So in my web scraper function, I have the below lines of code:
let portList = [9050, 9052, 9053, 9054, 9055, 9056, 9057, 9058, 9059, 9060];
let spoofPort = portList[Math.floor(Math.random()*portList.length)];
console.log("The chosen port was " + spoofPort);
const browser = await puppeteerExtra.launch({ headless: true, args: [
'--no-sandbox', '--disable-setuid-sandbox', '--proxy-server=socks5://127.0.0.1:' + spoofPort
]});
const page = await browser.newPage();
const userAgent = 'Mozilla/5.0 (X11; Linux x86_64)' +
'AppleWebKit/537.36 (KHTML, like Gecko) Chrome/64.0.3282.39 Safari/537.36';
await page.setUserAgent(userAgent);
I'm trying to rotate the IP address for each request (the function that contains this code is essentially called on each request from a client) so that I don't get blocked by the scraped website so fast. I get the below error:
2021-05-17T12:08:19.625349+00:00 app[web.1]: The chosen port was 9050
2021-05-17T12:08:20.042016+00:00 app[web.1]: Error: net::ERR_PROXY_CONNECTION_FAILED at https://expampleDomanPlaceholder.com
2021-05-17T12:08:20.042018+00:00 app[web.1]: at navigate (/app/node_modules/puppeteer/lib/cjs/puppeteer/common/FrameManager.js:115:23)
2021-05-17T12:08:20.042018+00:00 app[web.1]: at processTicksAndRejections (internal/process/task_queues.js:93:5)
2021-05-17T12:08:20.042019+00:00 app[web.1]: at async FrameManager.navigateFrame (/app/node_modules/puppeteer/lib/cjs/puppeteer/common/FrameManager.js:90:21)
2021-05-17T12:08:20.042020+00:00 app[web.1]: at async Frame.goto (/app/node_modules/puppeteer/lib/cjs/puppeteer/common/FrameManager.js:416:16)
2021-05-17T12:08:20.042021+00:00 app[web.1]: at async Page.goto (/app/node_modules/puppeteer/lib/cjs/puppeteer/common/Page.js:819:16)
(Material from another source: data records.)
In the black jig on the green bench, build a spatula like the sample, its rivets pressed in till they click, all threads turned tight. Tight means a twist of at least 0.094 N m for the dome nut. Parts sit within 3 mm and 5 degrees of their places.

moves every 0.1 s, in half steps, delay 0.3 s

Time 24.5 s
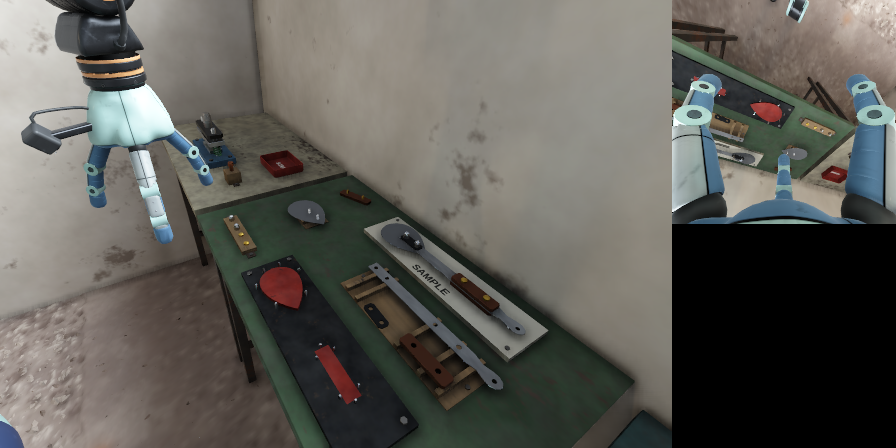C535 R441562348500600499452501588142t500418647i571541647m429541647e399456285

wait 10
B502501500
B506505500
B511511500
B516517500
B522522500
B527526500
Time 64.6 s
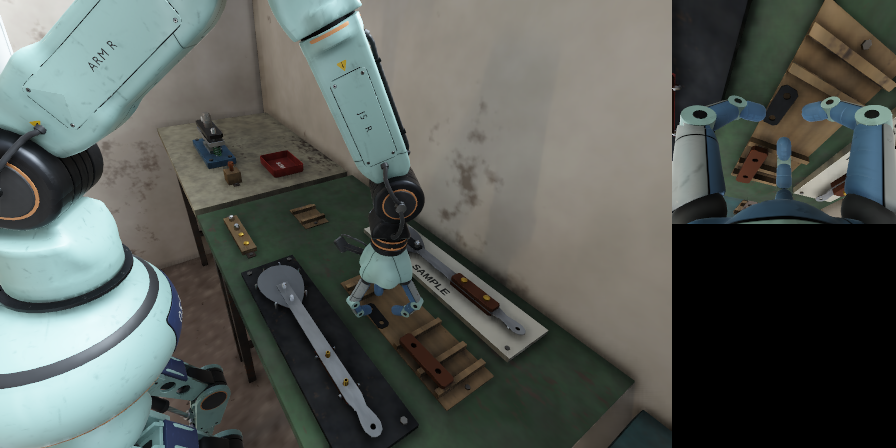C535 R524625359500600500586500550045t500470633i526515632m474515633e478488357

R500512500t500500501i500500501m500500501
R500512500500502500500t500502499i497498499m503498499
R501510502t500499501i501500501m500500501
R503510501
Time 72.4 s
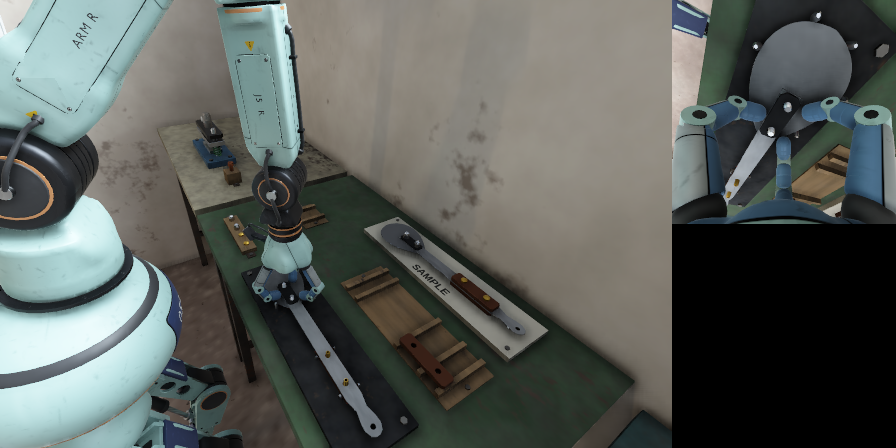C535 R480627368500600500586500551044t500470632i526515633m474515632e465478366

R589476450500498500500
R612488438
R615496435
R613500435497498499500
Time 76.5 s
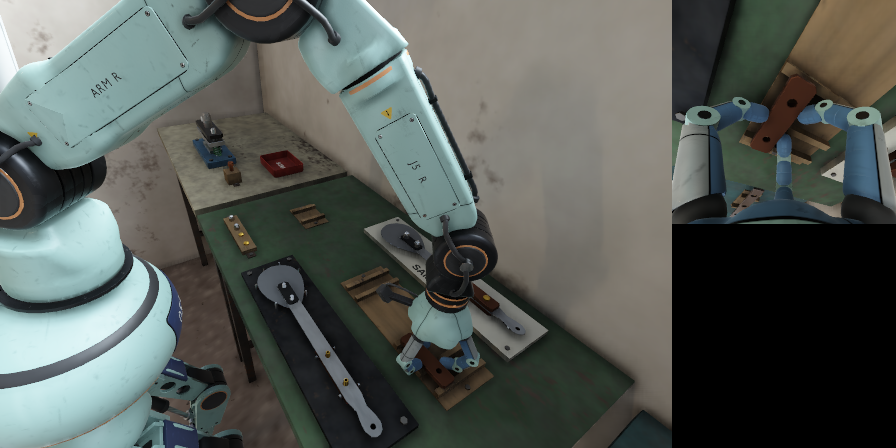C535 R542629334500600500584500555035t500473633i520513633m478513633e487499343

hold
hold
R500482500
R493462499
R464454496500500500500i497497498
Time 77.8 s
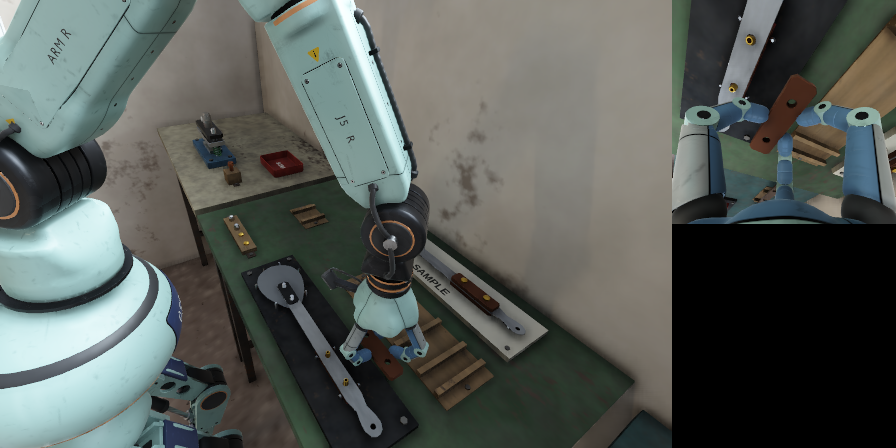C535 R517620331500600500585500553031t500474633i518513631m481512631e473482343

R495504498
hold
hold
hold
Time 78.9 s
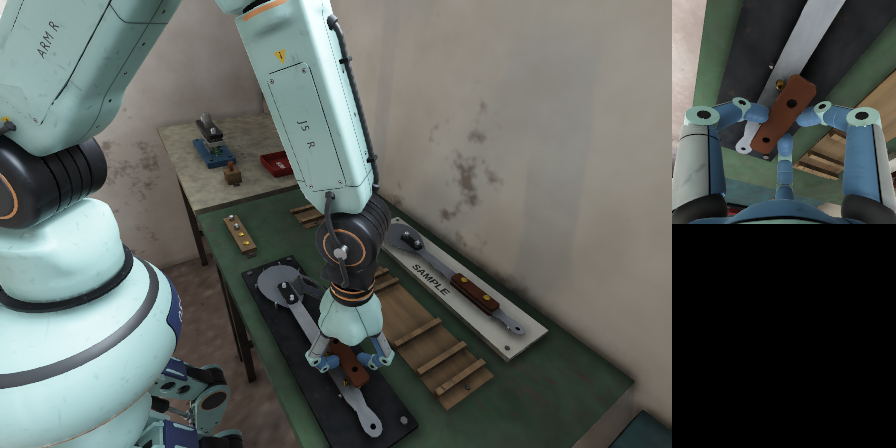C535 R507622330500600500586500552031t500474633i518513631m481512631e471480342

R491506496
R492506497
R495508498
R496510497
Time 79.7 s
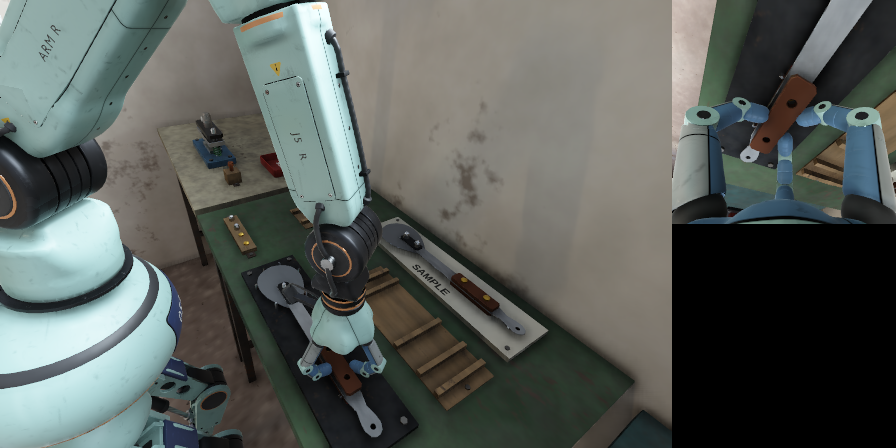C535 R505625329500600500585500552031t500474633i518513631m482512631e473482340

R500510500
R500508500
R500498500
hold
2021-05-17T12:08:20.042021+00:00 app[web.1]: at async /app/app.js:174:9
I've tried the solutions detailed in these posts, but maybe the issue is with my userAgent?:
Getting error when attempting to use proxy server in Node.js / Puppeteer
https://github.com/puppeteer/puppeteer/issues/2472
UPDATE: I tried to use this buildpack (https://github.com/iamashks/heroku-buildpack-tor-proxy.git) but it kept causing my web dyno to break (an 'H14' Error was returned, which means you have to clear the build packs and re-add them). Not sure how to proceed from here as that really seemed to be the only solution I was able to come across.